– Спасибо, что не выдал, век не забуду. Лежать бы мне уже в той канаве вместе с тем пареньком.
Саша стал обсуждать с бывшим начальником возможность побега. Тот покачал головой, ответил:
– Рискованно, немцы уже захватили весь район, они повсюду. Или застрелят в спину при попытке к бегству, или поймают и напоказ расстреляют перед строем, а то и замучают.
– Вы же знаете, меня ведь и так расстреляют или замучают.
– Это почему?
– Как только узнают, что я еврей.
Замполит удивился:
– Ты еврей?
– А вы не знали?
– Хоть ты и был командиром орудия, а не рядовым бойцом, я не знал.

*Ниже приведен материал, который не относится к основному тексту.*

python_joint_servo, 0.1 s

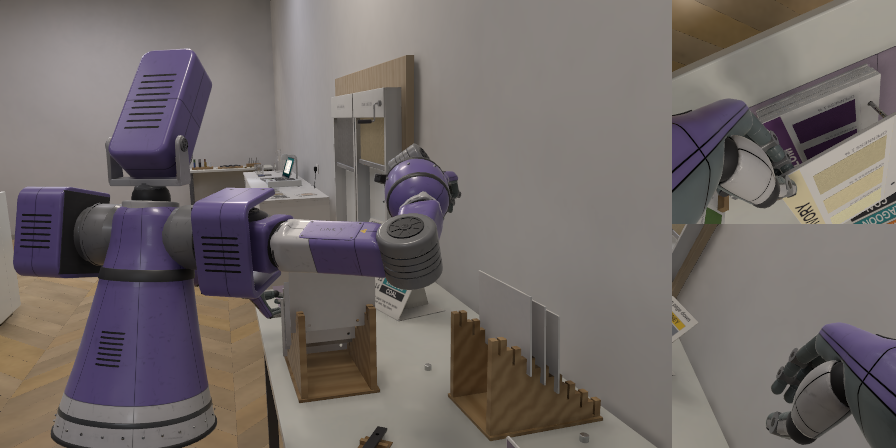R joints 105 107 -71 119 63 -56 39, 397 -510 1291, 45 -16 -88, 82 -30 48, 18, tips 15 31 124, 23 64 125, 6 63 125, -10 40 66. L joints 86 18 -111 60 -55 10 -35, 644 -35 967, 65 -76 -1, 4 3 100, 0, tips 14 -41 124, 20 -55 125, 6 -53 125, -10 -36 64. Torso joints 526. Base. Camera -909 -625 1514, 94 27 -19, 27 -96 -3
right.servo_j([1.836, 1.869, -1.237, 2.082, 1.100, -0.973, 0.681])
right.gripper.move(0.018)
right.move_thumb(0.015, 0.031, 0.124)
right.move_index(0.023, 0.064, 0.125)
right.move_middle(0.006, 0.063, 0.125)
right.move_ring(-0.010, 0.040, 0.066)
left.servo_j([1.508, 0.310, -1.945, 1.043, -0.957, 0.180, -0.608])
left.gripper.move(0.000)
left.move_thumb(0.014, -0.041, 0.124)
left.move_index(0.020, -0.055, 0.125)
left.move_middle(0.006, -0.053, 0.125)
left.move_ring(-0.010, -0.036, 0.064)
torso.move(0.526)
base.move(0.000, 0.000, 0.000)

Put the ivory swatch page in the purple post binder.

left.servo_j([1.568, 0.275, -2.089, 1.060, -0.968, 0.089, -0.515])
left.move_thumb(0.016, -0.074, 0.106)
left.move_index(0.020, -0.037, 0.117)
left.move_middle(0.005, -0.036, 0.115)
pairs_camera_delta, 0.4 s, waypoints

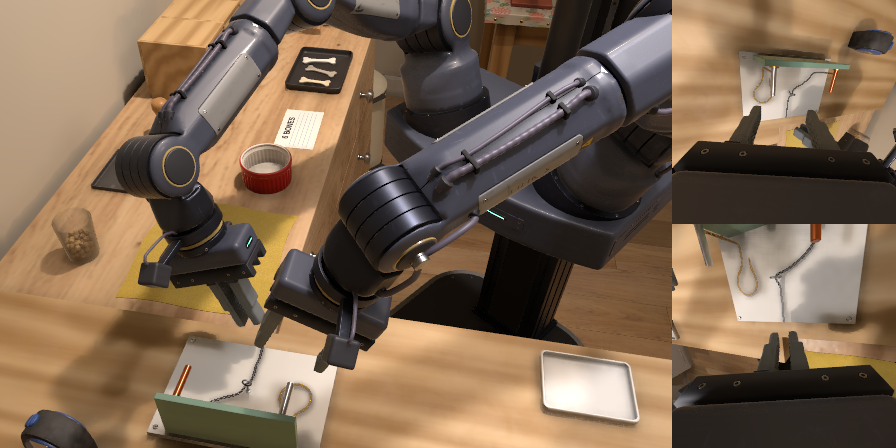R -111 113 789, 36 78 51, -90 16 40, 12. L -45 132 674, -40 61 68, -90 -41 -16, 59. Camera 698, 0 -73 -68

Да ты и внешне вовсе не похож на еврея, и фамилия у тебя не типичная еврейская, не какой-нибудь там Рабинович или Лившиц. Ну, ты меня не выдал, и я тебя не продам. Но мой тебе совет – выбрось все-таки свой «смертный паспорт» и забудь про то, что ты еврей.
Саша не стал говорить, что уже сделал это.

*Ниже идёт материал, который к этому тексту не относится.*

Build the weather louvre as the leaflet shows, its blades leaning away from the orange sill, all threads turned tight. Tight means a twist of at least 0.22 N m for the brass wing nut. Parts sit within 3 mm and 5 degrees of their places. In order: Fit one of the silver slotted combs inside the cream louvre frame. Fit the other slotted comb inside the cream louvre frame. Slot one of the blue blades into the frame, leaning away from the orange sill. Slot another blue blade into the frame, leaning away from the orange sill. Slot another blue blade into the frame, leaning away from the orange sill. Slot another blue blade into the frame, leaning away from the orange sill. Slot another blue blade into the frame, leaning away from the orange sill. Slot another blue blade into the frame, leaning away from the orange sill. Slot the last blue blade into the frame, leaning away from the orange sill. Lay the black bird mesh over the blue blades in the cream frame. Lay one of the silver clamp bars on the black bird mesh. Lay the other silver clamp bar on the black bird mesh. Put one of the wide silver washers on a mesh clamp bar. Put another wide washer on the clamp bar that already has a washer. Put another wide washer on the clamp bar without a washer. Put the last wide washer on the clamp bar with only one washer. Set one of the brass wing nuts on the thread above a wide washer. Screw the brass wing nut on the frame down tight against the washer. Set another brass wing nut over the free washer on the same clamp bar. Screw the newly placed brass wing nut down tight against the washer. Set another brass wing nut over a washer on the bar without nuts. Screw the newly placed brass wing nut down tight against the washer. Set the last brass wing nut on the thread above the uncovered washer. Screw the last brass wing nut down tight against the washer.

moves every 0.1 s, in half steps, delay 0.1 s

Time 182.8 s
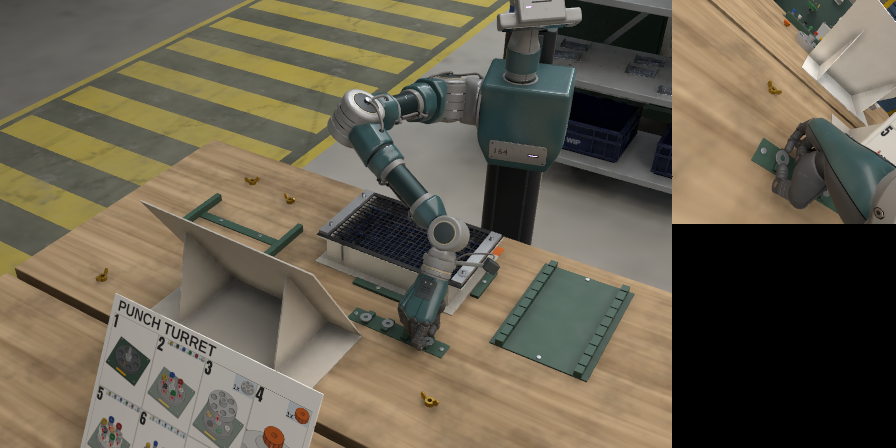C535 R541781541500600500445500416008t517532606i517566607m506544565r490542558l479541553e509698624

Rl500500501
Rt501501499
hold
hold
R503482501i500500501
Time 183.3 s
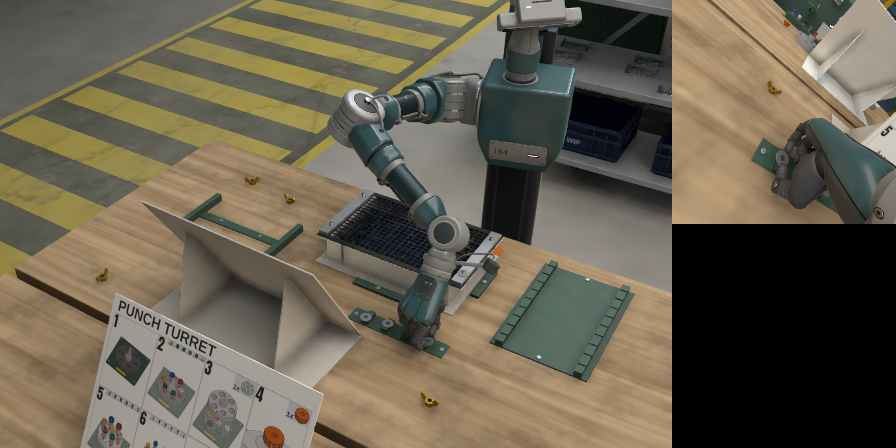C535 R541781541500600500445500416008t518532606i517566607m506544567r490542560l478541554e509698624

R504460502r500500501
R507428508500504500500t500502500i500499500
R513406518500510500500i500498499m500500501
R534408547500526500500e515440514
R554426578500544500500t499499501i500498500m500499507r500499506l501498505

Число пленных за проволокой с каждым днем увеличивалось. По утрам на весь день выдавали по куску хлеба, испеченного из поганой муки пополам с опилками. Немцы любили порядок и не давали собираться толпе, подводили пленных по семеркам. Иногда людям доставалась и кружка воды, которую привозили в бочке из реки. Семеро пленных набирали воду в бочку, а потом тащили на себе в лагерь. Люди мучились от жажды и окружали бочку жадной толпой, сдержать их немцы не могли, как ни били прикладами и ни пинали ногами. Попасть в команду, которая наполняла бочку, было сложно, охотников оказывалось слишком много. Саша стремился попасть, это дало бы возможность напиться вдоволь воды, а кроме того, выход за проволоку был для него шансом бежать из плена, хотя бы в воображении. Пленные шептались между собой, что можно уговорить солдата-охранника, чтобы отпустил, если объяснить, что твоя деревня находится рядом. Саша мог бы объяснить это по-немецки, но он не хотел открывать своего знания языка, боялся, что его тут же завербуют переводчиком и он должен будет работать на немцев. Это выглядело бы как предательство, а он знал, что предательство – это самый тяжелый грех.
Богданов объяснил Саше:
– Попытаться бежать, конечно, можно. Немцы настолько уверены в своих силах, что победа им кажется очень близкой. Одним пленным больше, одним меньше – для них это все равно. Но куда бежать?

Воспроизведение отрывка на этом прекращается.